Como perder o peso do corpo:
o verso e o mergulho, a escrita e o mar.
(ao meu amor)
Eu estou de frente pra Ana Hupe e a observo enquanto escrevemos. Uma mesma mesa serve de apoio para nossos laptops, um guaraná zero e dois expressos nessa lanchonete moderninha de uma instituição paulistana de arte e residência. Isso pode parecer desimportante, mas não é. E tem muito barulho aqui. Ela acaba de me dizer que a água São Lourenço tem lítio. Quem diria? Quanta alegria nesse copo azulado. Estamos aqui com a desculpa de estarmos no exercício de um processo experimental de escrita: convidei-a pra escrever o texto da exposição juntos, e estamos com um arquivo de Google.docs compartilhado aberto. No nosso encontro digital, escrevemos juntos. No nosso encontro real, eu a observo.
Esse preto é meu.
Esse azul é nosso.
Na parede, linhas repetem o horizonte que, agora, é verso. Como ondas, como pautas de um caderno, como códigos de uma escrita, há, sobre o branco, o azul do papel carbono formando uma ode à própria escrita e à sua relação com a vida como modo de inscrição sobre a superfície terrestre. Sobre as linhas, um conjunto de fotografias, serigrafias, objetos e outros tipos de anotações importantes para uma associação entre nadar, estar no mar, estar só, meditar e escrever como processo singular de elaboração do mundo e de estar no mesmo. Essa exposição vem mostrar que há tipos de dança que ensinam a beleza da solidão que nos é tão ontológica quanto a angustia, o desamparo, a morte e o tesão.
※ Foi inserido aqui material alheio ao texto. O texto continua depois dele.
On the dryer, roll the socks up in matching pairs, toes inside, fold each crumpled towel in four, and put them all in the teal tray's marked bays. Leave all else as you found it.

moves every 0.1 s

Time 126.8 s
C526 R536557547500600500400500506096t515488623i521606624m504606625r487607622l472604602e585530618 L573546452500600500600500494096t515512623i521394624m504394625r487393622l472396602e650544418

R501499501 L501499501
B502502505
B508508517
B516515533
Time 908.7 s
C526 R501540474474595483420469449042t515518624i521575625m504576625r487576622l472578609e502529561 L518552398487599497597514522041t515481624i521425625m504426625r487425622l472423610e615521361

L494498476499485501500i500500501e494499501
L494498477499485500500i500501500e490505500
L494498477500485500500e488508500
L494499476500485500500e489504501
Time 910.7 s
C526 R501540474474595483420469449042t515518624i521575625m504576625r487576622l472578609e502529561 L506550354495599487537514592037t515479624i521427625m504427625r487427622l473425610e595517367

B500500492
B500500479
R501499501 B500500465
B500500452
O interessante é que falamos da escrita, mas os textos de Ana Hupe não aparecem por aqui. Ela escreve muito, mas corta tudo depois. Segundo ela “prefiro não”. Mas está lá: “Escrever teria alguma coisa a ver com uma solidão essencial.”.
A canoa no centro da galeria se chama “projeto/anúncio moradia : um ano embarcado”. Sim, isso que mostramos é uma instalação, mas sobretudo é a apresentação de um projeto no qual Ana Hupe morará durante um ano sobre a água, sem o peso do corpo, ausente da vida digital, solitária e não apenas capaz de contemplar a natureza, mas disponível a uma vivência mais presente dos lugares e mais concentrada na criação. Dentro da canoa, uma gravura do verso da cidade e uma pilha de papéis virgens a serem gravados por outros versos a serem pescados ou coletados. Falamos de nossa pele como lugar onde o mundo se grava em nós. E é da busca por uma ideal condição ideal de reflexão que tratamos nessa mostra.
Empenhada, também, numa pesquisa sobre as últimas gráficas do bairro da Gamboa, Ana Hupe traz objetos de seu encantamento para evocar a escrita e associar sua reprodutibilidade aos gestos mecânicos do nadar. Ir até o arquipélago das Cagarras foi, para Ana, uma forma de tocar o horizonte e descobrir que aquela linha que definia o infinito já estava nela. Foi também uma maneira de responder à vontade de ver a cidade pelo outro lado.
Esse movimento é quase como aquele de quem bate na borda na piscina para retornar ao ponto de partida. É interessante que “verso” tem origem na palavra em latim que definia “revirar a terra”: mais especificamente a virada do boi para a outra linha no processo de aragem. Para Ana Hupe, perceber e desenhar o verso da cidade é uma forma de apresentá-la às avessas, ou, ao menos, demonstrar o interesse de descortinar o que fica "oculto" - na cidade e na linguagem.
Esse azul é nosso e é uma edição que elaborou o resultado de uma entrevista/encontro em Google.doc e mesa de café que começava com “Oi, Gatinha” e terminava com “Tenho que ir”.
Esse preto é meu e nasce no tempo em que estou em SP sozinho, e Ana Hupe já está no Rio enchendo a galeria do mar de verso. Que esse oceano tire o peso do corpo e que, quando for o tempo de pedirmos solidão que seja solidão para o tempo da escrita: para que depois haja um tanto de azul e um bocado de comunhão e troca. Gatinha, tenho que ir.